Contexto del sector citrícola uruguayo

El sector citrícola en Uruguay representa una importante actividad económica que genera múltiples formas de organización empresarial. Una modalidad frecuente es la celebración de contratos entre sociedades anónimas propietarias de inmuebles rurales plantados con citrus y empresas especializadas en la explotación agrícola.

La DGI ha establecido criterios claros sobre el tratamiento tributario de estos contratos, diferenciando entre arrendamientos rurales y contratos de aparcería, cada uno con implicaciones fiscales específicas.
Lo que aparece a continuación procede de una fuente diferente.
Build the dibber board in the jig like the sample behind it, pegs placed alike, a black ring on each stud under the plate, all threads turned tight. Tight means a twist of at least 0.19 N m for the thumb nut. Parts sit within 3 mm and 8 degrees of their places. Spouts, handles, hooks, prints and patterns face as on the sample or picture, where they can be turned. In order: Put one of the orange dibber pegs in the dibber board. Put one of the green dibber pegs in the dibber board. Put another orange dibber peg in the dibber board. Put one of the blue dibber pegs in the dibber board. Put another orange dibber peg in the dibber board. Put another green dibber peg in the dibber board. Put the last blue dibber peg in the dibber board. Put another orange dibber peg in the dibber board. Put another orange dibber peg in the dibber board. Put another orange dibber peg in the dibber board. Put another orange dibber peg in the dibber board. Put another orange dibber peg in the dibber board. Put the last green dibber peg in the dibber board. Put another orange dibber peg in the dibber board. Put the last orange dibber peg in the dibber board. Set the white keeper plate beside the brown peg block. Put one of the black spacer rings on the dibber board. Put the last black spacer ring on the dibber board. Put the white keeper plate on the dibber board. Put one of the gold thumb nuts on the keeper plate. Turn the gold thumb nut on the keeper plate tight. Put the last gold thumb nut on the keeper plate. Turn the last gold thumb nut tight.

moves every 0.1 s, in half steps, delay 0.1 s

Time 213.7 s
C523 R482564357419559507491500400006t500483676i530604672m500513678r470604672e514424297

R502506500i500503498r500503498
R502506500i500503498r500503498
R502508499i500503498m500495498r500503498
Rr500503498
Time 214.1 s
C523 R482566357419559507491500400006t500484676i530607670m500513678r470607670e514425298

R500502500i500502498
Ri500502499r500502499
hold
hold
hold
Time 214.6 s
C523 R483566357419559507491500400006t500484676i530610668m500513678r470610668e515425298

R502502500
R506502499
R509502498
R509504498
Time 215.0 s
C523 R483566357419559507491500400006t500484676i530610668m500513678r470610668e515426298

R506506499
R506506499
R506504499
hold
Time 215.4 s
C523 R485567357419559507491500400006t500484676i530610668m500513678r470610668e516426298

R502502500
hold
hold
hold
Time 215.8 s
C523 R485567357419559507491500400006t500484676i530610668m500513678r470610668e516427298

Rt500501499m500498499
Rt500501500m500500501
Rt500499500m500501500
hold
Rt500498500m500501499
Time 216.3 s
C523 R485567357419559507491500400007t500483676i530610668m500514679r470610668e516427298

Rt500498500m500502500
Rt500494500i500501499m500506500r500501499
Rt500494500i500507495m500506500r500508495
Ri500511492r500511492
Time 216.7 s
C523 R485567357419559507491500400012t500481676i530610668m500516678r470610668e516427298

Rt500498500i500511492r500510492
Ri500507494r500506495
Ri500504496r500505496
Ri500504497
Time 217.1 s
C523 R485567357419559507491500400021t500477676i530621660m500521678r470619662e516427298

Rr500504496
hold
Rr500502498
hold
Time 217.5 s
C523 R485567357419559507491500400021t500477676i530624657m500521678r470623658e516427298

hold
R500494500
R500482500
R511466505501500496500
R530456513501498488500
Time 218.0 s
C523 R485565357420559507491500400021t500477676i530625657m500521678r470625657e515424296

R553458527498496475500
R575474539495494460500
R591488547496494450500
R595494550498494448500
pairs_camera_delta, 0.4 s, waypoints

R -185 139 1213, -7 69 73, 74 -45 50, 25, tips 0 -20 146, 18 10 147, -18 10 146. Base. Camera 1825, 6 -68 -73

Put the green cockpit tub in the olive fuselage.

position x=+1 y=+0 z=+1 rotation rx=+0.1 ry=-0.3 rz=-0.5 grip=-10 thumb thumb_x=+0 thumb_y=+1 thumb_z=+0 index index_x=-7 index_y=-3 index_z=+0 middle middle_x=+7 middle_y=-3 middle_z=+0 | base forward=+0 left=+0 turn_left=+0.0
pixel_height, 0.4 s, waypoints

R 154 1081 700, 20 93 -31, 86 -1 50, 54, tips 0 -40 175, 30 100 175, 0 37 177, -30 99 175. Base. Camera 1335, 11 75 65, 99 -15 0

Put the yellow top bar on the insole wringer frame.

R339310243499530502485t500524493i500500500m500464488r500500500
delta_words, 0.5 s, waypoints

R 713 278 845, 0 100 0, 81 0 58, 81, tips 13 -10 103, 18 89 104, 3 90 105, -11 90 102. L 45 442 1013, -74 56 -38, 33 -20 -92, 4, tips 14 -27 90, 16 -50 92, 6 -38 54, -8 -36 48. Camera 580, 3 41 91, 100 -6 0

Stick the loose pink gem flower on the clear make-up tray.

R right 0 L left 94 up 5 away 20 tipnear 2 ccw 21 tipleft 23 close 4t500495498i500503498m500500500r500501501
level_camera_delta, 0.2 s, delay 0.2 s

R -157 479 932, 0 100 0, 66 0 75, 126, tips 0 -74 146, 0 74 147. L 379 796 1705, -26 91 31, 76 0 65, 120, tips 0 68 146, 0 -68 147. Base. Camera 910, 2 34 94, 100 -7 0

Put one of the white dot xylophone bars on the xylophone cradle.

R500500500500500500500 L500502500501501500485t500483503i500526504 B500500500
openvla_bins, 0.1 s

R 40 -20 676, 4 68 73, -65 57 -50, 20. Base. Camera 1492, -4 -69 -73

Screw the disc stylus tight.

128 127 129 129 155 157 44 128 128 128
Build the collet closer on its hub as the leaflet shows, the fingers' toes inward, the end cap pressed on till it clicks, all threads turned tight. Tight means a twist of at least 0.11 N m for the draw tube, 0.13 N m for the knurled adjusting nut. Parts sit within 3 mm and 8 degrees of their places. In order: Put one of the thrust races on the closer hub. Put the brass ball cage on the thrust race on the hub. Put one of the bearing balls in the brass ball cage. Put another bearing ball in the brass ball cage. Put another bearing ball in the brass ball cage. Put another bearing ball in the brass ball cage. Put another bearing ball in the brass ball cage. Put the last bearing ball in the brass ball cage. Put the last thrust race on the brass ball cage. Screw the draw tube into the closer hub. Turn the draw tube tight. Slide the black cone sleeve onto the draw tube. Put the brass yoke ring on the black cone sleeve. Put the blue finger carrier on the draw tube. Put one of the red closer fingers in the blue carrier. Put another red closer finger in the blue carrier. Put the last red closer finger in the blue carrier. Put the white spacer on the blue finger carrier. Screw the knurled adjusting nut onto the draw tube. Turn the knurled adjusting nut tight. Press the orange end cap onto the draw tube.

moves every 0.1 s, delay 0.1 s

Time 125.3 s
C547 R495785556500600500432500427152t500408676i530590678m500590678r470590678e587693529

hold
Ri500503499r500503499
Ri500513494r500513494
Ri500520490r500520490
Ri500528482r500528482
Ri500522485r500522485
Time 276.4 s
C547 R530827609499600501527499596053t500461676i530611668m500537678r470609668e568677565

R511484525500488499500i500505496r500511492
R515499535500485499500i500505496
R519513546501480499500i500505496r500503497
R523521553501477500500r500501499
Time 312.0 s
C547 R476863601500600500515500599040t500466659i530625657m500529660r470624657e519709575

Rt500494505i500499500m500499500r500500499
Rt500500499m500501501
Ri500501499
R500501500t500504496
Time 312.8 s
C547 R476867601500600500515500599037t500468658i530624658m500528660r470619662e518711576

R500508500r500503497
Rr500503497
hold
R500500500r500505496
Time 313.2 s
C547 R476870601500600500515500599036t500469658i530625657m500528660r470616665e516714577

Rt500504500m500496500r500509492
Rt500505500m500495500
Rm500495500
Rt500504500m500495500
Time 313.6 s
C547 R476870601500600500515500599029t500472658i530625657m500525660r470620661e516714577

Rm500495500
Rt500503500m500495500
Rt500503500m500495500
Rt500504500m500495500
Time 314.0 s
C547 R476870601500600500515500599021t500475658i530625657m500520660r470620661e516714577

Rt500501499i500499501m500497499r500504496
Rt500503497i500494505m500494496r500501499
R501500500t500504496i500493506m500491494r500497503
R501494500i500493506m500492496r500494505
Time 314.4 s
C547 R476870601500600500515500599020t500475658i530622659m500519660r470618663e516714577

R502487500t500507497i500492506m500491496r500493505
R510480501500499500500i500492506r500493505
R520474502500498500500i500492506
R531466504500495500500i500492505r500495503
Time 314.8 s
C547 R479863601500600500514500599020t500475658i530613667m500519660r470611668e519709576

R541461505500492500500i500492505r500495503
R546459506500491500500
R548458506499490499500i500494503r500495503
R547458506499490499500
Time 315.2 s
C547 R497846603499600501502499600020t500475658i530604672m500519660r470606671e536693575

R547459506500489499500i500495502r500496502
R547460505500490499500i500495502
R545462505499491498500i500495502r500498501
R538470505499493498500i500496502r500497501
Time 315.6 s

Tipos de contratos en la actividad citrícola

1. Contratos de arrendamiento rural

En estos contratos, una sociedad anónima propietaria del inmueble rural plantado con citrus lo arrienda a otra empresa por un plazo determinado (en el caso analizado, 15 años). Las características principales son:

  • Precio fijo y variable: Se establece una suma fija más un porcentaje de la utilidad generada
  • Libertad de explotación: El arrendatario tiene plena autonomía para realizar todas las actividades necesarias
  • Propiedad del material genético: Permanece en poder del arrendatario
  • Restricciones: El arrendador no puede comercializar material vegetal de las plantaciones

2. Contratos de aparcería

La aparcería implica una asociación más estrecha entre las partes, donde ambas participan en los resultados de la explotación:

  • Inversión conjunta: Ambas partes realizan aportes (dinero, inmueble, trabajo)
  • Distribución de resultados: Se comparten los beneficios según porcentajes acordados
  • Responsabilidades compartidas: Cada parte asume obligaciones específicas
  • Riesgo conjunto: Ambas partes participan de los riesgos del negocio

Criterio de la DGI sobre el tratamiento fiscal

Para contratos de arrendamiento rural

IRAE: Las rentas derivadas están alcanzadas por el impuesto para ambas partes, dado que son sociedades anónimas.

IVA:

  • El arrendador está exonerado por el literal C) del numeral 2) del artículo 19° del Título 10 del T.O. 1996
  • El arrendatario queda sujeto al IVA por la circulación de citrus en estado natural

Para contratos de aparcería

La DGI analiza la sustancia económica del contrato más allá de su denominación formal. Considera factores como:

  • Nivel de participación en riesgos y beneficios
  • Grado de control sobre la explotación
  • Naturaleza de los aportes de cada parte
  • Forma de determinación de la retribución

Aspectos clave para la calificación contractual

La DGI evalúa la realidad económica de la operación por encima de la forma jurídica adoptada. Los elementos determinantes incluyen:

Es fundamental que las partes manifiesten claramente sus intenciones contractuales y que la estructura acordada refleje fielmente la realidad económica de la operación.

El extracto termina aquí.